Europe's space scientists are facing some tough decisions, after the member states of the European Space Agency (ESA) agreed a five-year budget that will require some planned missions to be cut.

Meeting in Edinburgh last week, ministers from 15 European nations and Canada agreed funding for ESA's entire range of projects. They committed 1.869 billion euros (US$1.6 billion) over five years to the agency's science programme, into which all members pay a mandatory subscription according to their wealth. This maintains roughly level funding, including a modest compensation for inflation. But David Southwood, director of ESA's science programme, had asked for 1.945 billion euros. “The outcome is satisfactory, but a big loss on what we were hoping for,” he says.

Southwood speculates that a single big project is most likely to be sacrificed. He says the GAIA satellite, which would map the distances and positions of the billion brightest objects in the sky and is scheduled for launch by 2012, “is in some jeopardy”. Lennart Lindegren of the Lund Observatory in Sweden, one of GAIA's principal investigators, says this would be “extremely disappointing”.

Preparation for the Aurora programme, an ambitious long-term plan for robotic and human exploration of the Solar System (see Nature 411, 625; 2001), was one of the non-mandatory programmes given the go-ahead, but in reduced form. Delegates were shocked when Italy, which had been Aurora's main advocate, came to the table empty-handed.
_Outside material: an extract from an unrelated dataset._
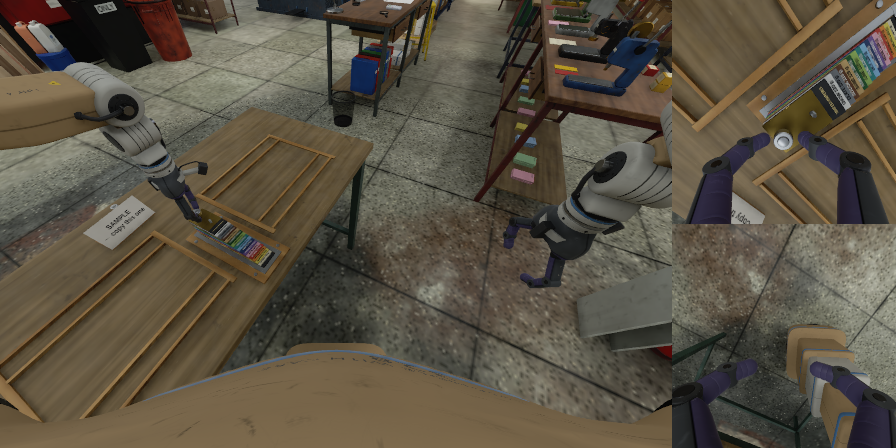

Italy had originally offered to pay 40% of the 40 million euros needed for a three-year preparation programme. But given the current squeeze on research spending (see page 384), “Italy must be content to be one of the participants in a very reduced global programme”, says Giovanni Bignami, scientific director of the Italian space agency. Under pressure from other ESA members, the Italian delegation finally agreed to contribute 2 million euros towards a total of 14 million euros. France, Britain, Spain, Belgium, Switzerland, Austria, Portugal and Canada also subscribed to the programme.

In a strong message to the United States, the ministers decided to hold back 60% of ESA's exploitation budget for the International Space Station (ISS), pending NASA's agreement to fulfil its original agreement to operate the ISS with a full crew of six. Without this, it will be hard to carry out scientific research. “Europe will fulfil its obligations and expects the same from our partners,” said German science minister Edelgard Bulmahn, who chaired the meeting.

But given the nomination of a NASA administrator who appears determined to cap the space station's budget (see next article), it is unclear whether ESA's move will have the desired effect. And there were signs that ESA members have doubts about the station's scientific potential. The ELIPS programme, which will support experiments in both physical and life sciences on board the ISS, received only 166.5 million euros of the requested budget of 320 million euros.